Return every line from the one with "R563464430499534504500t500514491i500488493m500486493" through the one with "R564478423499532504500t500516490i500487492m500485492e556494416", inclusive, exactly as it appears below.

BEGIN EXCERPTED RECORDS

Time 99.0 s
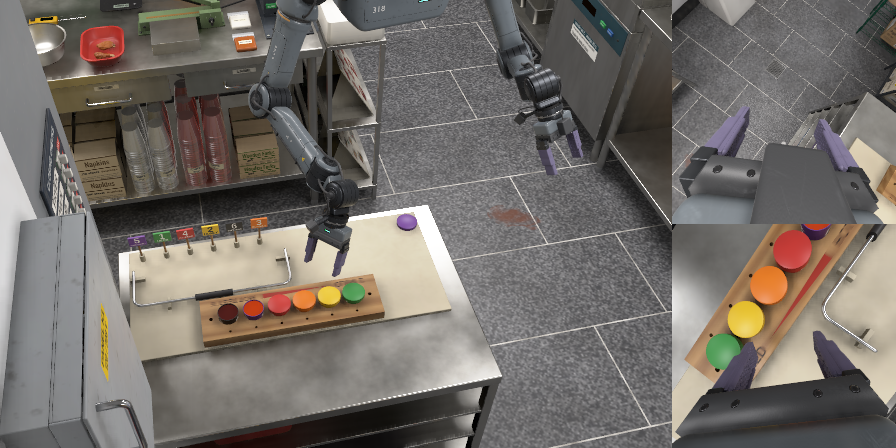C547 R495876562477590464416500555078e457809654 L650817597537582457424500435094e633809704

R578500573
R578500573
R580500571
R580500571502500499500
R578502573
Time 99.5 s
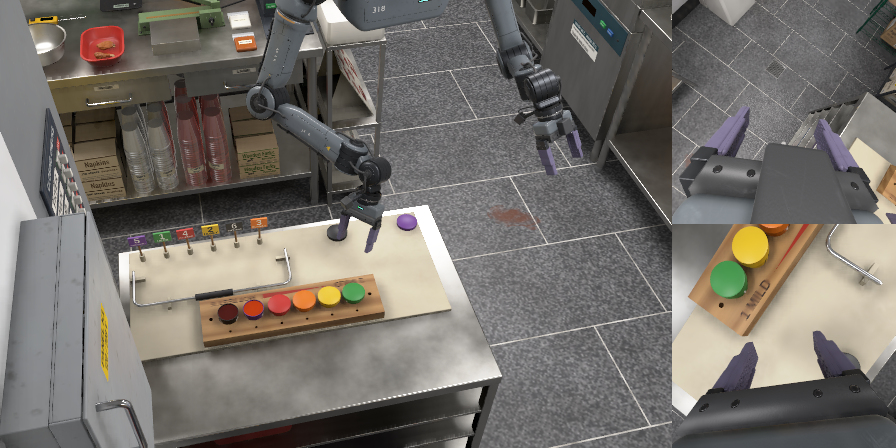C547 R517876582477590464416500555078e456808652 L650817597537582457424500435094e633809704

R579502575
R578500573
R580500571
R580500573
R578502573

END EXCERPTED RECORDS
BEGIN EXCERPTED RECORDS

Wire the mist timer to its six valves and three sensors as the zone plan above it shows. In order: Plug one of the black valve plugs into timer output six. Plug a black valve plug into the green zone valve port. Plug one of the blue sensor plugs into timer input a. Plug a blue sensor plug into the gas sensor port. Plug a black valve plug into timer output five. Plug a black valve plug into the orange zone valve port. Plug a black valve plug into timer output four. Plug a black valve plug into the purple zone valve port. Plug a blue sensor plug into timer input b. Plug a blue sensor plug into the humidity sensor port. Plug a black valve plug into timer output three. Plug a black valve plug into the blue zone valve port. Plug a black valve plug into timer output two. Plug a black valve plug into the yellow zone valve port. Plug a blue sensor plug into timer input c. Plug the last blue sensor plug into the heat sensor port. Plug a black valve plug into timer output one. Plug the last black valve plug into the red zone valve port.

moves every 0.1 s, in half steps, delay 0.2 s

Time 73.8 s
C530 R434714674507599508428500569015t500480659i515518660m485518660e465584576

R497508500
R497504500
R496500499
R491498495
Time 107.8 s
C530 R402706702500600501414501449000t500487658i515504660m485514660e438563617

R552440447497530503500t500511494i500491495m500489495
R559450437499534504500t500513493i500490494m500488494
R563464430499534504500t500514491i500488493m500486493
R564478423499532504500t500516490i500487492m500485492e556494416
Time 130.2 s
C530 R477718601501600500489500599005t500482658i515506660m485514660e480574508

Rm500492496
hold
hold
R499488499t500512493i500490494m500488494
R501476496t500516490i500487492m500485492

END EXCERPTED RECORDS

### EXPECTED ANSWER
R563464430499534504500t500514491i500488493m500486493
R564478423499532504500t500516490i500487492m500485492e556494416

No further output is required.